Simplest and cheapest of all is 'Here is the current price - hit SEND if you accept that price'. The phone could keep a running tab so people know how much they've spent. Payment could be authorized on line from the phone - with accounts kept in credit to avoid deadbeats causing the 'f' word to be a problem.

Somebody will figure it out. They'll figure it out because the company which figures it out will be the company which gets all the business from people who don't want to subsidize yakkity yak types who gobble 1500 minutes a month and cause busy signals, cellsite suffocation, dropped calls and poor voice quality.

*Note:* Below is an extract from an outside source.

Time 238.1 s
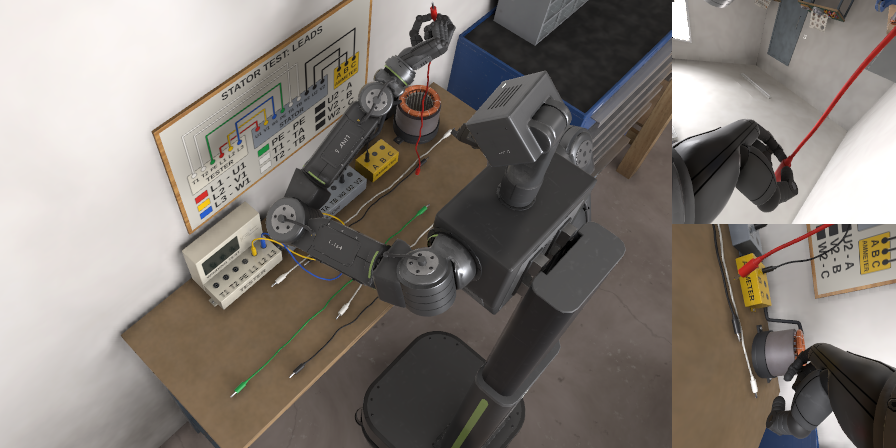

When some company offers such a pricing service, they'll also get the business from the flat-rate companies because the total monthly bill will be quarter that of the yakkity yak plans. Actually, it would be less than quarter because people would reduce the total time they talk since there would be a small marginal cost to continued yakking, so total number of subscribers could be higher before capacity was filled.

How would Leap go against a company offering a monthly bill of half, or a third, or even a quarter of Leap's, with the proviso that calls at overload times would cost more than calls off-peak, which would be free?

The summary of which is that I haven't bought Leap shares [yet] and would be more likely to buy the debt.